30 December 2020

'the greater the doubt, the greater the artist', maybe, hopefully

Evening Prayer Brunswick Heads, 21 December, 2020, oil on canvas board, 30 X 25 cm

I was speaking to an old friend yesterday, a long conversation via Messenger which has now become my go-to mode of communication.

She has been at work as an artist for about 40 years. In my mind she has always been a tireless worker, always at it, day and night, and yet a rich successful career has eluded her. 

"...you know Christopher, I have been working for 40 years now and it seems to me that I still don't know what I am doing!"

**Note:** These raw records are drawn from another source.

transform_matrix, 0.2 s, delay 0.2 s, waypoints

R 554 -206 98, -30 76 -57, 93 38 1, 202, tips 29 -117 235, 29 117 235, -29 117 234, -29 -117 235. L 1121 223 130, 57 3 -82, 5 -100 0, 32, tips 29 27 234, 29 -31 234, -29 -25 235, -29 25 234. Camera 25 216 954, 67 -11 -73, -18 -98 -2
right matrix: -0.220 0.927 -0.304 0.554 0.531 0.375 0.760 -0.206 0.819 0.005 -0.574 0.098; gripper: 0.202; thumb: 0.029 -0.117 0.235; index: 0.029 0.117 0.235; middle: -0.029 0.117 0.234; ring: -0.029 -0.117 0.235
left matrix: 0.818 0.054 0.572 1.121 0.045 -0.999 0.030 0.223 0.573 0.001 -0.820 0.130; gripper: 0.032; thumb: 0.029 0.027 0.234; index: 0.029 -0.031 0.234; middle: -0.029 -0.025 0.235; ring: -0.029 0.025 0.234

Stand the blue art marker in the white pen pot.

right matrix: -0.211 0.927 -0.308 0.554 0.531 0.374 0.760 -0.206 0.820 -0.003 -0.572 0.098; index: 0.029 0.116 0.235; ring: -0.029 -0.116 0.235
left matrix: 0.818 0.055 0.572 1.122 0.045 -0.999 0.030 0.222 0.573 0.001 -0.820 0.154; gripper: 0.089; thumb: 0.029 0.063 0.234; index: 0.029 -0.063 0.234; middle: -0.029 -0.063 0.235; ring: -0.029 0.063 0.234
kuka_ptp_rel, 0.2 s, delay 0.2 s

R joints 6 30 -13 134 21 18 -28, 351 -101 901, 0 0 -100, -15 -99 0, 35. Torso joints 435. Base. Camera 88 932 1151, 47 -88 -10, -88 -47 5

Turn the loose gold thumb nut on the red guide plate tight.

I laughed because I had heard this from her many times before. I told her that artists, writers, musicians, etc, etc, who cannot admit this sort of thing are probably not very good at all. An artist who never questions him/herself, who knows nothing of the gnawing doubt deep inside one's skin would surely make very insipid Art. But to work through it all is the key to a happy daily routine, in most cases, anyway. Moreover, Art doesn't generally come out of technical schools, it comes out of recess period between classes.

I often think this to myself:

'the greater the doubt, the greater the artist'.

But then, I quickly think that maybe this is dangerous ground, I should not be making such broad pronouncements. But I have read of great painters who have claimed that in their twilight years they have only  just begun to understand Painting even as their teeth and hair are falling out. Delacroix comes to mind.

Doubt can be a healthy thing in all things, even brain surgeons have loads of it except when they are deep at work inside the brain of human cosmos. The thing for me is that when I am working doubt usually disappears, and this is always the proof that the routine is everything.